The Working Waterfront

Sifting DNA from ocean holds promise

New technology helps predict populations, threats

By David Emerson
Posted 2024-06-06
Last Modified 2024-06-06

Mariners may claim the ocean is in their DNA, but it’s also literally true that the ocean is full of DNA. All ocean life—indeed, all aquatic life—sheds DNA into the water. The goal of the Maine eDNA project is to read the DNA that’s in the water to understand what it can tell us about what’s going on beneath the waves.

To refresh high school biology, DNA stands for deoxyribonucleic acid, the molecule made up of four bases, A, G, C, and T for short. Different combinations of these four bases form the living blueprint that defines us all, from the tiniest microbe to the largest whale.

While the DNA molecule is shared by all species, it is differences in the arrangement of the four letters that help define one species from another, and small mutations in DNA can even distinguish one individual from another.

Tracking larva can tell you the current status of the fishery, and what future years might look like.

Thanks to years of work in DNA science, we have a variety of ways to quickly read millions of DNA sequences with great accuracy, or probe for species specific sequences in a complex DNA soup.

Collecting eDNA is its own kind of fishing expedition. We take samples of water from different depths, usually around a quart (a liter for metric buffs) and pass it through a very fine filter that catches all the particles including cells or parts of cells that may contain DNA. A chemical DNA extraction kit is used to capture only the DNA molecules from the filter.

With DNA in hand, there are a couple of choices. You can use a “general primer” to make millions of copies of everything thing that’s there and then DNA sequence the lot to see who’s who, or you can use a “species specific primer” and make copies of only a single species.

In this latter case, the actual number of DNA copies you get back provides an estimate as to species abundance. Of course, I am glossing over a ton of details, and no shortage of devils that lie therein. As scientists we delight in outwitting the devils, even though some of them keep us up at night.

There are lots of applications for eDNA. A primary objective of the Maine eDNA project is to test the science behind these applications to find out what works and what doesn’t.

This project, funded the National Science Foundation, is a collaboration between the University of Maine and Bigelow Laboratory, and a host of other institutions around the state. Much of the money goes to support a new generation of scientists, graduate students, and undergrads who are testing these eDNA applications. Our ambition is to make Maine a research hotbed for eDNA, and for Maine to become the “eDNA coast.”

Detecting larval DNA is an interesting area we are exploring, especially if you can tell a larva from an adult based only on its genetic signature. This is important for scallops or mussels, since tracking larva can tell you the current status of the fishery, and what future years might look like.

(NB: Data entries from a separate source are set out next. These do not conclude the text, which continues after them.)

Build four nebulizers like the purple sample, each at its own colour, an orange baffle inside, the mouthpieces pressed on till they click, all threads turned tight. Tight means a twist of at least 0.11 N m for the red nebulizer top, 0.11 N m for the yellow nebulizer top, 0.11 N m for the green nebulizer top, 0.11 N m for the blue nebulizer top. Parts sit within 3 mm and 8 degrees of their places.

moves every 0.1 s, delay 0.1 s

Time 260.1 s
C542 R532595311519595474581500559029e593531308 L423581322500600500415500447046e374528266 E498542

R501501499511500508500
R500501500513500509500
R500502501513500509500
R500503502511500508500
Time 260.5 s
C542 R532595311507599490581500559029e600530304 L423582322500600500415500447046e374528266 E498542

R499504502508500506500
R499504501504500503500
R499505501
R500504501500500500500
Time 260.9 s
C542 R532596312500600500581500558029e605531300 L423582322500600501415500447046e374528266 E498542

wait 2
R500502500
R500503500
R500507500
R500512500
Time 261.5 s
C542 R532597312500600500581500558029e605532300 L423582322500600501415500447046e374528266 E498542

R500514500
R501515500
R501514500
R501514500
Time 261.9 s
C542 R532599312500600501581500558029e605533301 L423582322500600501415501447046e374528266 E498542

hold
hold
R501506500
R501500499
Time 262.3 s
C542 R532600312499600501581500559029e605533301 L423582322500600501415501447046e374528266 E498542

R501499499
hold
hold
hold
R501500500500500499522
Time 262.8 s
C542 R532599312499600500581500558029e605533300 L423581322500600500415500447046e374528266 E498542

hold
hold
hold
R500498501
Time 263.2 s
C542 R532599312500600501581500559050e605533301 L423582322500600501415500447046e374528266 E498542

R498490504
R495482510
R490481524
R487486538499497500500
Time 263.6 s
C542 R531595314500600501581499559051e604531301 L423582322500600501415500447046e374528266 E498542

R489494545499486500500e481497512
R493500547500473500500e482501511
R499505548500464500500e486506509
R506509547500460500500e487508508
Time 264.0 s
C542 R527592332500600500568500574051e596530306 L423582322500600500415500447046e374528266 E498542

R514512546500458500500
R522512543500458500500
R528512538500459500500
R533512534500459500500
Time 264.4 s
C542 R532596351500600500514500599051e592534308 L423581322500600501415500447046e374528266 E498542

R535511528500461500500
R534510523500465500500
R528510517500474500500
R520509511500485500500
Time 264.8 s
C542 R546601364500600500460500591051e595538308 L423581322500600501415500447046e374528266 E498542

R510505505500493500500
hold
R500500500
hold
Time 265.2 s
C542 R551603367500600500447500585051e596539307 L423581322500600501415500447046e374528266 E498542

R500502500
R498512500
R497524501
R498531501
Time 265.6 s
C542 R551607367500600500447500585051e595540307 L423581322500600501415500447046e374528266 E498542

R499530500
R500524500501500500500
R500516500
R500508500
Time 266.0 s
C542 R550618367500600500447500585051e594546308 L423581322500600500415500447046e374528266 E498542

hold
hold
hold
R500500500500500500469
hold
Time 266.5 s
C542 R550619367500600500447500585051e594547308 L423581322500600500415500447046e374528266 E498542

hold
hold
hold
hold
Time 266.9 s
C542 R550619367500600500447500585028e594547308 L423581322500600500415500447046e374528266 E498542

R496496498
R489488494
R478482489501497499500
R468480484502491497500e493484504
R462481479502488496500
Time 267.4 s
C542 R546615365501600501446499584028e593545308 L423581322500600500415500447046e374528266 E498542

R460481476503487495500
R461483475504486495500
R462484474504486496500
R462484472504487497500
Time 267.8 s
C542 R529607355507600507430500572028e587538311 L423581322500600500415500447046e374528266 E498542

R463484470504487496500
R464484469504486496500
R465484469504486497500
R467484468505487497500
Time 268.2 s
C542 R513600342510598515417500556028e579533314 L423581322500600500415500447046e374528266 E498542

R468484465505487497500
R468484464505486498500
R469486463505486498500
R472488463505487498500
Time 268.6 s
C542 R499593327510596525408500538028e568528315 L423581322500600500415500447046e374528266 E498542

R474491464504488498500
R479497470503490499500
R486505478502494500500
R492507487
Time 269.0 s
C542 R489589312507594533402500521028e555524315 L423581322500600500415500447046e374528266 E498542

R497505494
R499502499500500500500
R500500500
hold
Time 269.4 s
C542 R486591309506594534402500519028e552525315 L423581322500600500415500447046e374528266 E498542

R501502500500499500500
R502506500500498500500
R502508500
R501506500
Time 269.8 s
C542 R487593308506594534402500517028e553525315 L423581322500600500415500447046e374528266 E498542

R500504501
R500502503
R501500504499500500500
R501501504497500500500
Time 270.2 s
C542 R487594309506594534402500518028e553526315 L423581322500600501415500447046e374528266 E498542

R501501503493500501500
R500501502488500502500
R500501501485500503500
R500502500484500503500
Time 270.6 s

Another project is focusing on kelp beds and how they are responding to the rapidly warming waters of the Gulf of Maine.

Researchers are finding many more species of fish associated with kelp forests using eDNA than are observed visually. This raises questions about whether these species are transient or using kelp as an important habitat.

As the seawater temperature warms, kelp forests in Southern Maine are giving way to other types of algae, so this raises the question about how these fish communities may respond.

A couple of graduate students are testing eDNA fish detection alongside the traditional trawl or accoustic surveys that the Department of Marine Resources uses to assess fish stocks. The goals aren’t so much to replace these traditional methods as to show that eDNA can deliver similar results and at cheaper cost. This could ultimately allow much more data to be collected for the same effort and improve the accuracy of fisheries surveys in predicting the impacts of fishing pressure on different species.

Someday it may be possible for commercial or recreational fishers themselves to conduct eDNA-based fish surveys using handheld devices, or even simple colormetric tests similar to the ubiquitous COVID tests.

Using eDNA for conservation and environmental monitoring is being widely adopted across the U.S. and around the world. Federal agencies like NOAA, EPA, and the U.S. Fish and Wildlife Service are instituting eDNA tools in their various monitoring programs. In Maine, eDNA researchers are working with the DMR, the Department of Environmental Protection, and other state agencies. These agencies may adopt eDNA methods as standard practice.

In addition to government agencies, Maine eDNA researchers are working with lake associations, non-profits, and towns to help them track harmful algal blooms. We also are working with aquaculturists to help them monitor for possible pathogens, as well as predict locations that might be best for siting growing sites to reduce environmental impacts and maximize recruitment of natural setting species.

We are now in the last year of the NSF-funded project, but we are confident we are building capacity to keep Maine at the forefront of eDNA research and applications for years to come.

David Emerson is a senior research scientist at Bigelow Laboratory for Ocean Sciences in East Boothbay.